Again, none of it matters, it's the boat that the teams are stuck with for the next 7 years. I just hope the QC issues get sorted and teams don't have problems with their equipment that prevent them from training.
bust my bubble
? WTF? All we're talking about is if the infusion is a stiffer platform than the I20 and it is hands down. To quote my southern kin folk
You guys are eat up wit it
.
Sam,
After what Jake had to do to fix the
quality control issues
on his Infusion, I seriously doubt you're bursting any bubbles about his view of it. The infusion process alone should make the 18 stiffer than the vinylester hand layup of the I/N-20.
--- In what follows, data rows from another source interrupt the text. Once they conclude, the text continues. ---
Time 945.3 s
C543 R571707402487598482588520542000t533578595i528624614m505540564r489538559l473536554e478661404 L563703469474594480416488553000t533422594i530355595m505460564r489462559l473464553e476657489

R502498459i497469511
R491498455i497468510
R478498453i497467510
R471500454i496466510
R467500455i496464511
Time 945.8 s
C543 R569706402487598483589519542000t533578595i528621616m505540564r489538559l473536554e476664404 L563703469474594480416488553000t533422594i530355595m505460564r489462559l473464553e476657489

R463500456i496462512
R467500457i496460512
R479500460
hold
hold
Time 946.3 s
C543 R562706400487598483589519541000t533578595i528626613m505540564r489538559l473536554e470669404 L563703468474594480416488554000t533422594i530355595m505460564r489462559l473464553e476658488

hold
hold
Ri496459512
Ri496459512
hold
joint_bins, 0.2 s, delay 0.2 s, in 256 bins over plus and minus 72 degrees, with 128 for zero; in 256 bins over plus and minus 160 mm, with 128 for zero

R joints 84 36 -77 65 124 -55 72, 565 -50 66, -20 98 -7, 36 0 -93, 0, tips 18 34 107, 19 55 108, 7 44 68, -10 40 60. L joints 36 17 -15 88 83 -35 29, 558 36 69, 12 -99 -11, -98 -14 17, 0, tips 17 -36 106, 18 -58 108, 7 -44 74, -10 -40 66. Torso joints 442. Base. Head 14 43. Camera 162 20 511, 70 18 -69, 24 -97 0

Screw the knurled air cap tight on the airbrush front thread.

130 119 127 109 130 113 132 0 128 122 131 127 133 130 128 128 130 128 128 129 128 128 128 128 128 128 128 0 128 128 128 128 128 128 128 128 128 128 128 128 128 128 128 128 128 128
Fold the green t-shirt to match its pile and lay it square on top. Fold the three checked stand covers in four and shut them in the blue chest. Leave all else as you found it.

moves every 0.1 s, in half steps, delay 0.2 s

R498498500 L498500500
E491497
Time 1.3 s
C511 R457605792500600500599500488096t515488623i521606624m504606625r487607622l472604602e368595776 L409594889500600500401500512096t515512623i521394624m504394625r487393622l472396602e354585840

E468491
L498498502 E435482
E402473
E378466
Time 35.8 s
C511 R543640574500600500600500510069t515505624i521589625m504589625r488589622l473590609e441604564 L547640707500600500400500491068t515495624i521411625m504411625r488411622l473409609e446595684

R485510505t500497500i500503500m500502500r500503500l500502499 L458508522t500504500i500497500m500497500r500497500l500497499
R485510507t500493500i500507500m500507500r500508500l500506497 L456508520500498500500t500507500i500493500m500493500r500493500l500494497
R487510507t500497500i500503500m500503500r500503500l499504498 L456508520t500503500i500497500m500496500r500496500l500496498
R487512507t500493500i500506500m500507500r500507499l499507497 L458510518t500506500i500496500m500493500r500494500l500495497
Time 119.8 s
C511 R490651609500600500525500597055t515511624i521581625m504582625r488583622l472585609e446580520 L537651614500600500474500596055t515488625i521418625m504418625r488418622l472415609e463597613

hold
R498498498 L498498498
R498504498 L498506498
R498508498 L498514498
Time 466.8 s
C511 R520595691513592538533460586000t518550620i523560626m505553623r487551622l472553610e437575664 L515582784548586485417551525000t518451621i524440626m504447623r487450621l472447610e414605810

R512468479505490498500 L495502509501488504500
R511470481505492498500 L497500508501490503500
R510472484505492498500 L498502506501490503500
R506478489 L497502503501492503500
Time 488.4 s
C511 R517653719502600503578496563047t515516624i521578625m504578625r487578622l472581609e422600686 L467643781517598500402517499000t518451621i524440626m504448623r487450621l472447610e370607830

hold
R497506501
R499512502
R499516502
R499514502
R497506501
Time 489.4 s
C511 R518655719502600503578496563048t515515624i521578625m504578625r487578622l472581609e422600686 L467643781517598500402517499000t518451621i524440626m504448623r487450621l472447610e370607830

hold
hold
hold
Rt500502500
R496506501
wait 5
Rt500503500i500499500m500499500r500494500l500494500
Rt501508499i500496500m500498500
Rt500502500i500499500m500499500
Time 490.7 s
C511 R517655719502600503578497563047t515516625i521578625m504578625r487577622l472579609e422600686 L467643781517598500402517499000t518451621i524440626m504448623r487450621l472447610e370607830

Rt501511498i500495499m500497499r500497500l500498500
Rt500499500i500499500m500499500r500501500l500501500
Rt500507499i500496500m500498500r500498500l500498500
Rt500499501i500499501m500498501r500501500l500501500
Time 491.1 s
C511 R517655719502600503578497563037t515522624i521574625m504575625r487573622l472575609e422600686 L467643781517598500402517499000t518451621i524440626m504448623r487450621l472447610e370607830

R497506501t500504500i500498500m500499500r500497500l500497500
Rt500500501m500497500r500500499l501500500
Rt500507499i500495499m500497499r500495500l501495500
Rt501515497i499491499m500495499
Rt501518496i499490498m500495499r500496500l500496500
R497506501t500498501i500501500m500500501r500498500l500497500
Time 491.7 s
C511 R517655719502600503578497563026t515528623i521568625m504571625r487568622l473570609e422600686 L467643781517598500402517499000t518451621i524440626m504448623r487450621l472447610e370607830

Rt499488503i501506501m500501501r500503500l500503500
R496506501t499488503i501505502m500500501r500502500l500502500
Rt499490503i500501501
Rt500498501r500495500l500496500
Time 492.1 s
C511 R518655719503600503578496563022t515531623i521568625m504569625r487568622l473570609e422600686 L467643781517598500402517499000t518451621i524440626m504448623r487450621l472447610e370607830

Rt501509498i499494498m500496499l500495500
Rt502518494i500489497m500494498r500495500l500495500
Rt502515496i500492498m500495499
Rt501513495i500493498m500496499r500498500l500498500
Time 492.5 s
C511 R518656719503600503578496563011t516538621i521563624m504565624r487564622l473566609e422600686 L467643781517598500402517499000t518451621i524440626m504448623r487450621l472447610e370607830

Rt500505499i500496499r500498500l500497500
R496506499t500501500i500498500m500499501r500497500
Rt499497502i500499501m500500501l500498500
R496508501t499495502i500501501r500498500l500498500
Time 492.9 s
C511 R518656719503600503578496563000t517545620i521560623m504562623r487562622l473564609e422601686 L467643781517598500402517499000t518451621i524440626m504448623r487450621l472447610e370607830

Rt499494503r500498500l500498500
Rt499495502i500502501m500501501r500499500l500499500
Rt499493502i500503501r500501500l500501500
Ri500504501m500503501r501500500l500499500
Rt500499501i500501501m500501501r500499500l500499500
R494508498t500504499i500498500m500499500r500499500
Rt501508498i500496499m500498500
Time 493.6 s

That's a great result for a boat that's only been on the water for a short time, were the boats out of the box or did they have to do some alteration to the boats before the race?
http:/
looks like at least 20knts. Only 1 F18 beat the first N17. Nacra has a very strong presence at that regatta, being a Dutch company at the worlds largest cat race held in Holland.
Jake,
Certainly the Infusion is stiffer than the N20, but who engineered that layup? I bet it wasn't an in-house Nacra engineer (maybe a good thing?). Regardless, the lack of quality control on the process has me asking a lot of questions. I don't want to see N17's failing on teams because the factory isn't taping the seams on the outside after joining the hulls. That is all.